Standing beside the then United States President Barack Obama at a Paris conference on global warming on November 30, 2015, Prime Minister Narendra Modi had said, “…India is a very nature-loving country and we are setting out, as always, to protect nature in the world while producing energy.” There is hardly any safety standard the company is abiding by to handle radioactive materials.
Deprived of land first, and now health
The tribals of Jadugora were first deprived of their land, and now their health is being destroyed by making them labourers of a huge government enterprise. Moreover, they are subjected to the exposure to radioactivity in their everyday life.
Anti-radiation movement activist Arjun Samat opened Pandora’s box when asked about the labourers working in the mines and their issues. The UCIL employs contractual labourers to mine the highly sensitive ore of uranium and they are not provided any safety gear reportedly.
Mining is done by the contractual labourers at the remuneration of Rs 300 per day. They are not given any medical or health benefits, no protective suits or safety gear. Many lives have been lost so far in accidents but ironically, the affected were not given any compensation,” he told Newsclick.

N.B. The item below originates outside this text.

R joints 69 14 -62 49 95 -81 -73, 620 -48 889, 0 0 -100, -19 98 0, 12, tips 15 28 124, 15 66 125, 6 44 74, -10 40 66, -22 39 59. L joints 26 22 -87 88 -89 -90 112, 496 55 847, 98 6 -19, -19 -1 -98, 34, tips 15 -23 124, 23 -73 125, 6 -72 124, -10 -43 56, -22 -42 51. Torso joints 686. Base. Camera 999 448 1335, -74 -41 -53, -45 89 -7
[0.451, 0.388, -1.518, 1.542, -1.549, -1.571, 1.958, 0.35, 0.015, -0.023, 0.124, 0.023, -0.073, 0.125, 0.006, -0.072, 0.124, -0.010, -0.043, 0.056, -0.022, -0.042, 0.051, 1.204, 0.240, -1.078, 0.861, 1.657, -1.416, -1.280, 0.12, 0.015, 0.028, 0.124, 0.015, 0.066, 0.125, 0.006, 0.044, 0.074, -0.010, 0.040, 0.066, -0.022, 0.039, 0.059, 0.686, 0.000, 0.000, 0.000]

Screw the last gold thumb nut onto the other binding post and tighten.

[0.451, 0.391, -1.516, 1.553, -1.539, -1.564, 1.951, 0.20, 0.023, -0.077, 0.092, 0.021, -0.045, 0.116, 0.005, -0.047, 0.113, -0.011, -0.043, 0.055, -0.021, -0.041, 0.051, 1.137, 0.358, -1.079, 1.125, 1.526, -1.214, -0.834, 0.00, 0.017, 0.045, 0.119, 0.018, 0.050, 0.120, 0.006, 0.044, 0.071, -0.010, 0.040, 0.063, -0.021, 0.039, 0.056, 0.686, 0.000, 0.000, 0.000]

“We had several rounds of talks with the company officials to try and pursue them for conducting medical tests for the contractual staff. The UCIL finally agreed to make medical tests compulsory for all daily wage workers. But they want it to be done by the workers themselves and the company will not bear the expenses because it is not mentioned in their work contract. The mandatory test costs around Rs 3,500 per person, which is equal to about 10 days wage for the labourers.”
“Without a medical certificate, the workers are not allowed to work. If the medical certificate mentions some ailment that is most probably caused by exposure to radiation or fine particulate matter, the contractor asks the person to leave,” he added.

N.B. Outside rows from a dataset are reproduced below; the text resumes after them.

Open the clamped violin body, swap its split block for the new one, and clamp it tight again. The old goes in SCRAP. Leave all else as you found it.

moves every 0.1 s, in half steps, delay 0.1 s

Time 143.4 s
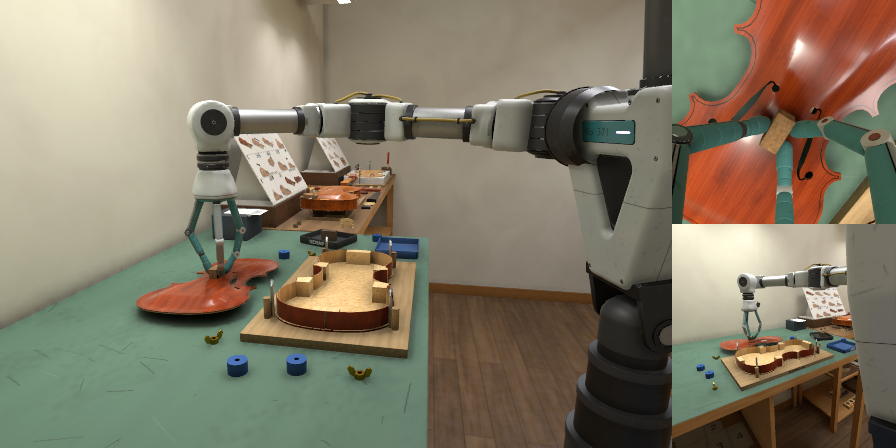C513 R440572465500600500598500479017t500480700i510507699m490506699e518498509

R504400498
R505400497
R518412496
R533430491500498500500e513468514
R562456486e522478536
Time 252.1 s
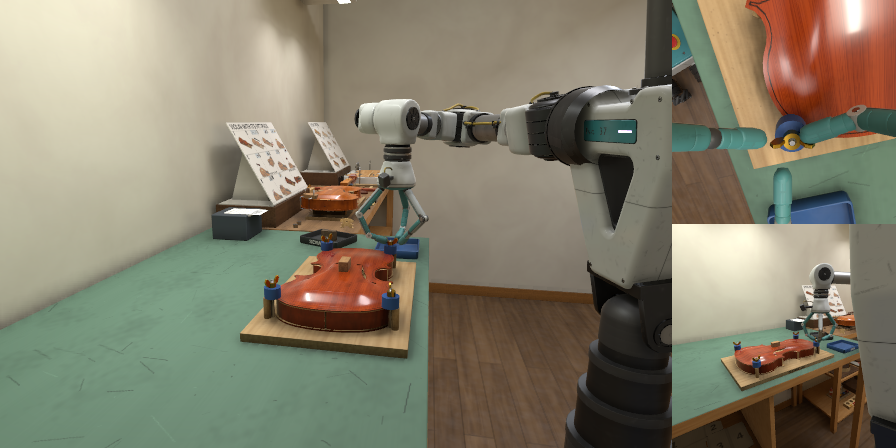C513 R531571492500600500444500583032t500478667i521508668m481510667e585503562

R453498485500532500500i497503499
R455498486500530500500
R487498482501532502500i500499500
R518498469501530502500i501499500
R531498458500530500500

Ankush alleges that the residue – once the ores are extracted in Hyderabad – is transported back to Jadugora for dumping into the ponds. The radioactive residue is stored in the open, he claims, posing health and environmental hazards. The tailing pond overflowed in 2008 because of heavy rains and the contaminated water entering the neighbouring farms, not only destroying all the crops that year, but also killing animals.
These ponds have polluted the ground water, says Arjun, because of which people living in the nearby villages have been asked not to use ground water. “They take water from multiple water points installed by the company. During summers, the slurry dries up and gets carried by the wind all around the pond to neighbouring villages polluting air and soil,” he added.
These tribals lose their lands for mining then get employed as contractual labour, and some even lose their life. “Why are they the only ones making all the sacrifices?” asks Ankush.